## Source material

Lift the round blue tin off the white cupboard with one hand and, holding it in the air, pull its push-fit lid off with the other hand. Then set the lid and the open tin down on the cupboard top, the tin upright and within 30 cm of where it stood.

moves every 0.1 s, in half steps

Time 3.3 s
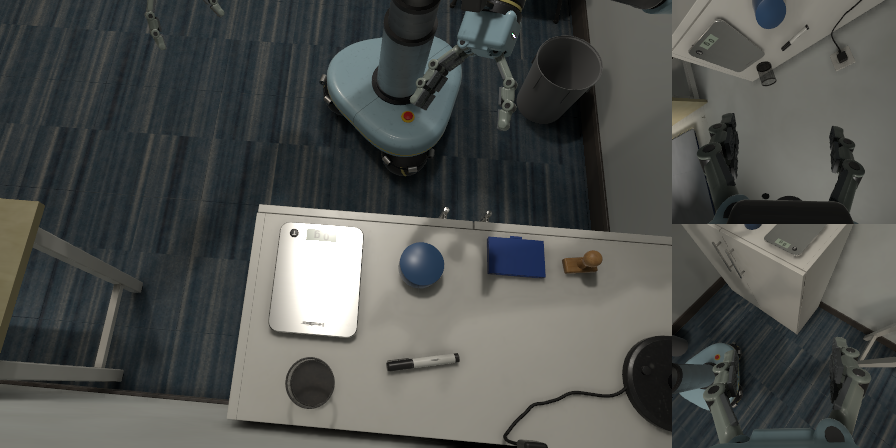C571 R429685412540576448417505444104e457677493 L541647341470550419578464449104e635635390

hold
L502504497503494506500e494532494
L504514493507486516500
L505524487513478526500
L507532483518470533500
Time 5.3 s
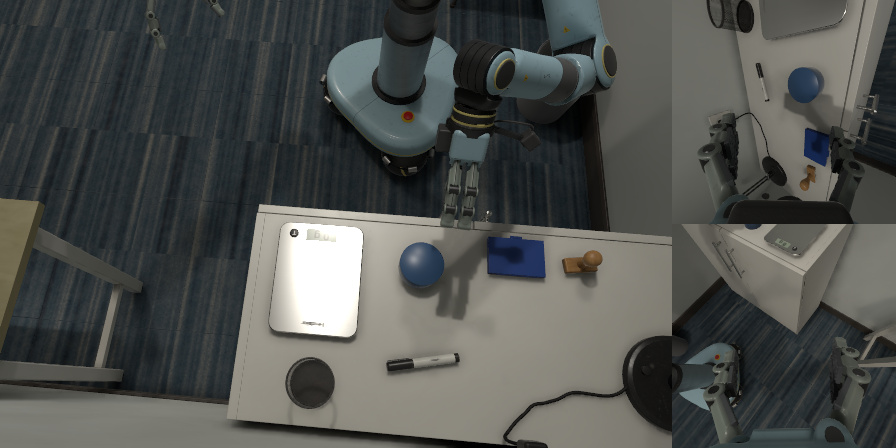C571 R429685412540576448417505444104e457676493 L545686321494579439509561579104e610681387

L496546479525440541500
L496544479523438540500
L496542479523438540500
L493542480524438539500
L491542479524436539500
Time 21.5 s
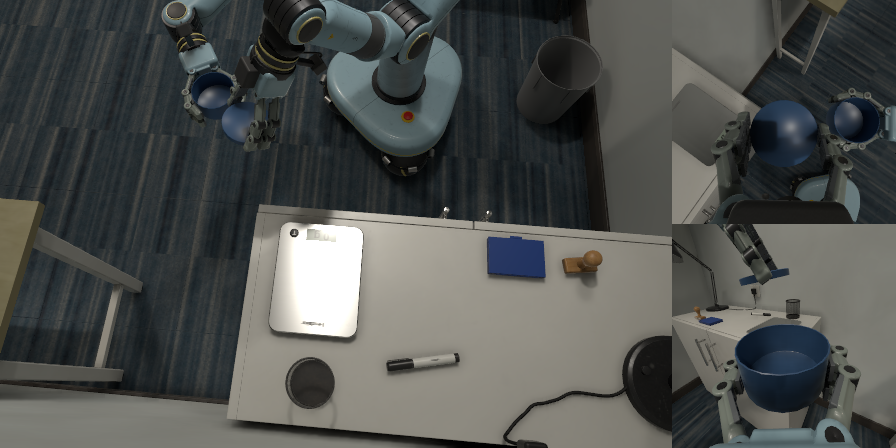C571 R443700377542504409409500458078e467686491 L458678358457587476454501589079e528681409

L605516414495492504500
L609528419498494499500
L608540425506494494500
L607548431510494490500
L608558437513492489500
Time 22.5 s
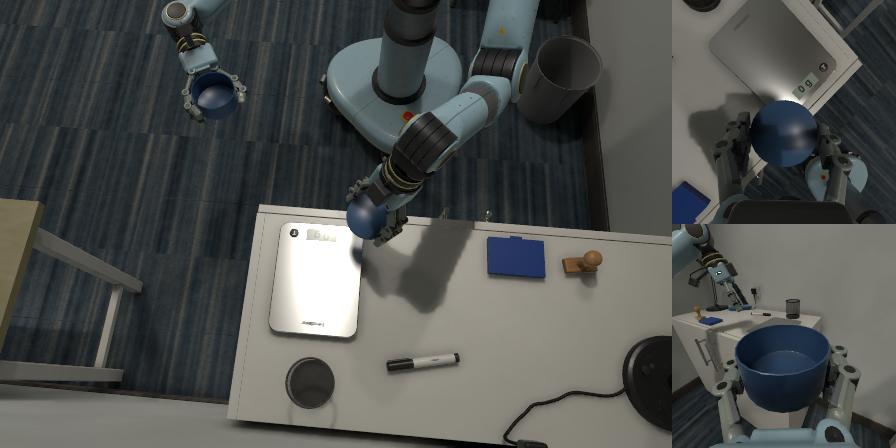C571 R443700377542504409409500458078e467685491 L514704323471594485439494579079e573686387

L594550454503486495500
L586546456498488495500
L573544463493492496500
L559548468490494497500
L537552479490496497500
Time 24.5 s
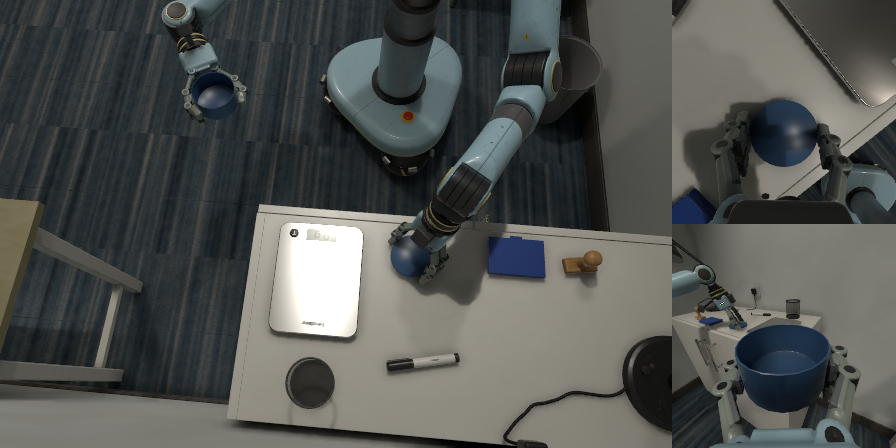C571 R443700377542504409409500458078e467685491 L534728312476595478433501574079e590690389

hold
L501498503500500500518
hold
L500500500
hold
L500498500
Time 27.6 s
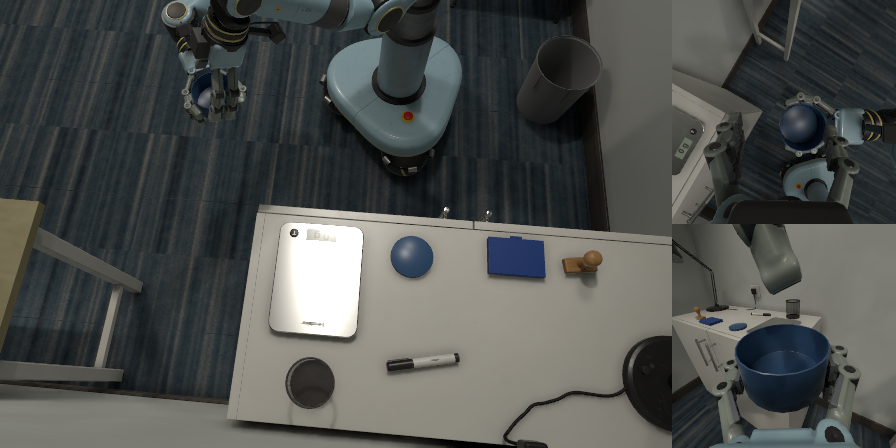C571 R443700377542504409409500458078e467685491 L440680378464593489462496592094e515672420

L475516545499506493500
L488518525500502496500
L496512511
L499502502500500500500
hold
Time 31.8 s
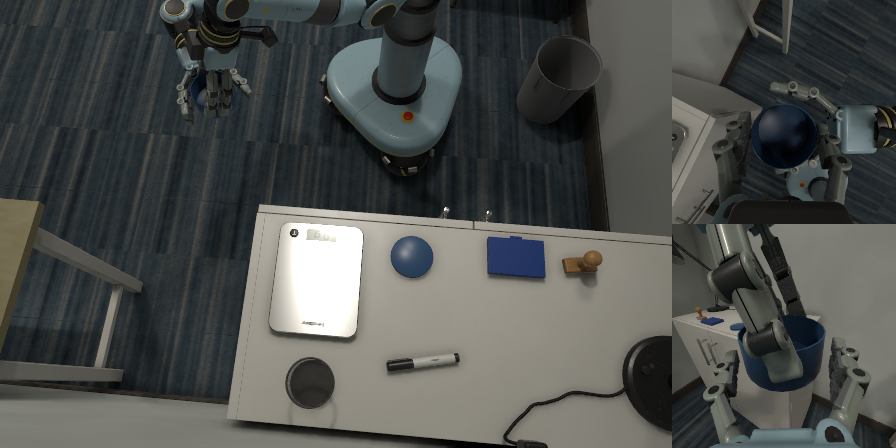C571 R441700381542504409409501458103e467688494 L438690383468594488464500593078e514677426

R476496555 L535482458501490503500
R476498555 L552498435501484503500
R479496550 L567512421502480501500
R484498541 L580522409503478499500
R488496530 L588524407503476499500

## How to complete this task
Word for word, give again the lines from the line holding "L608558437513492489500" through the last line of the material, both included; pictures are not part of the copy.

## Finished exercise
L608558437513492489500
Time 22.5 s
C571 R443700377542504409409500458078e467685491 L514704323471594485439494579079e573686387

L594550454503486495500
L586546456498488495500
L573544463493492496500
L559548468490494497500
L537552479490496497500
Time 24.5 s
C571 R443700377542504409409500458078e467685491 L534728312476595478433501574079e590690389

hold
L501498503500500500518
hold
L500500500
hold
L500498500
Time 27.6 s
C571 R443700377542504409409500458078e467685491 L440680378464593489462496592094e515672420

L475516545499506493500
L488518525500502496500
L496512511
L499502502500500500500
hold
Time 31.8 s
C571 R441700381542504409409501458103e467688494 L438690383468594488464500593078e514677426

R476496555 L535482458501490503500
R476498555 L552498435501484503500
R479496550 L567512421502480501500
R484498541 L580522409503478499500
R488496530 L588524407503476499500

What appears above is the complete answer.